I’ve lost count of how many people in tech (and marketing, natch) who say that algogen text is just as good as that written by people. They genuinely don’t see the limited vocabulary, word repetition, incoherence, and simplistic use of sentence structure. They only aspire to perfect, non-threatening mediocrity and algogen text delivers that. They don’t care the role writing has in forming your own thoughts and creativity. They don’t care about how writing improves memory and recall. They don’t value the role of creativity in the text itself.
For them, it’s all about the idea.
That algogen fans are predominantly idea people—the lot who think that 99% of the value delivered by any given form of media comes from the idea—isn’t a new observation, but it’s apt. If you don’t think the form or structure of the medium delivers any value, then it has to be a uniform commodity that can, and should, be generated algorithmically to save people from the tedious work of pointless creation.

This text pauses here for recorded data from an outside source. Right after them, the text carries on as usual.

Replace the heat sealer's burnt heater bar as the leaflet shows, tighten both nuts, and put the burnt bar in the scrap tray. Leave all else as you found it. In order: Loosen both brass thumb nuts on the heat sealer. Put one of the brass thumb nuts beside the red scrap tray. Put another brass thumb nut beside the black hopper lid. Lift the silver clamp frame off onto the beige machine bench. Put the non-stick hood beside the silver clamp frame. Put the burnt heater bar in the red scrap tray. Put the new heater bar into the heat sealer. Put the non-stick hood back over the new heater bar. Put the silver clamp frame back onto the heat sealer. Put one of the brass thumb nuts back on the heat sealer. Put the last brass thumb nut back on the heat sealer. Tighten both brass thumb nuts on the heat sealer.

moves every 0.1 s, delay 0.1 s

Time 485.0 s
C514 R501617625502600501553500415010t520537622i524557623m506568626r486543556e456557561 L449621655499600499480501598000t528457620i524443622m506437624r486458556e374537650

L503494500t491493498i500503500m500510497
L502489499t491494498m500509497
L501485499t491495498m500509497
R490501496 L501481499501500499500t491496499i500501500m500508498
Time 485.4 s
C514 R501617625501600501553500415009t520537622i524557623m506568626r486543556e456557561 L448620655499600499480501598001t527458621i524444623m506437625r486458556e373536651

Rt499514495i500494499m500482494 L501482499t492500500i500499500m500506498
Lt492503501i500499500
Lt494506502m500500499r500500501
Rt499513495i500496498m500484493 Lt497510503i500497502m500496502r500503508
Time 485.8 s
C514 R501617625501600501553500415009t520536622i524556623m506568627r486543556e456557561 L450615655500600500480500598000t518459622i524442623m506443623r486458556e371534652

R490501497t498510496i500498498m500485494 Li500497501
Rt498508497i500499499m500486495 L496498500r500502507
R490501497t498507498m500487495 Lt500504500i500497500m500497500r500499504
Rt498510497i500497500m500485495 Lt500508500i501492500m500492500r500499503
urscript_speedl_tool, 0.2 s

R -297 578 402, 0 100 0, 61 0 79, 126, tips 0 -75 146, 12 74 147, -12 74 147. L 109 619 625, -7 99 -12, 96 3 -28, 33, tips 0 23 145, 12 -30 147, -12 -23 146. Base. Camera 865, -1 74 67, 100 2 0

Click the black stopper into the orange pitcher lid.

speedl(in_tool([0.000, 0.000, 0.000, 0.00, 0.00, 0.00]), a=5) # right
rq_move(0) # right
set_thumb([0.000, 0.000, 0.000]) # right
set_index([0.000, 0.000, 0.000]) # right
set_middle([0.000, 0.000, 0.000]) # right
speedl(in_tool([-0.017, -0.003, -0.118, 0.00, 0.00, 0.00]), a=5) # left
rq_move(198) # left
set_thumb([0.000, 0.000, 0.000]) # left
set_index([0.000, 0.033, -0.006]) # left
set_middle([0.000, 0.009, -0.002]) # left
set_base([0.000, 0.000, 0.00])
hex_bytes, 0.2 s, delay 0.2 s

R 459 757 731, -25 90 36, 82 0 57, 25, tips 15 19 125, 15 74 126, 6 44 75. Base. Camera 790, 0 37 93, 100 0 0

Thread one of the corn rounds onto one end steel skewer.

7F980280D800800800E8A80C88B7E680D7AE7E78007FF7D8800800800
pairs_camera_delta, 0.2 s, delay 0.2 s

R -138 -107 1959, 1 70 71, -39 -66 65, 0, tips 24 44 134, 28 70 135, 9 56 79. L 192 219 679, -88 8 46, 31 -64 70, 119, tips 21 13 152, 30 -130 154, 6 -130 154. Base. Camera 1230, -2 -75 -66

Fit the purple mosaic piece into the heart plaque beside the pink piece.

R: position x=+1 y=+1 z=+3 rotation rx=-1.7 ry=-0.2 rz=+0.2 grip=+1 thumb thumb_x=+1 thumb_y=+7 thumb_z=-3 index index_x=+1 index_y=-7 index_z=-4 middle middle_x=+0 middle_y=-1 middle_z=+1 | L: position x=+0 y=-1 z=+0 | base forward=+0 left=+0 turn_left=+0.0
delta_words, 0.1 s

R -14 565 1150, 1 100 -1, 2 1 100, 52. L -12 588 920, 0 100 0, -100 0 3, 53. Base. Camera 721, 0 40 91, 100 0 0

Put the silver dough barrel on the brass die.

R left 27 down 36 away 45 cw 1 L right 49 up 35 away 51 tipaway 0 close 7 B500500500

Algogen is a great mashup word.
See also: AIs can write for us but will we actually want them to? by Bryan Braun
That made me think about my own writing. If I had to break down my current writing activity (not counting code), it would look something like this:
10% – Journaling
10% – Blog posts
20% – Texting and Personal Emails
10% – Meeting notes / todos
35% – Programming notes (usually to help me work through tricky coding issues)
15% – Book notes
Could I hand any of these over to AI?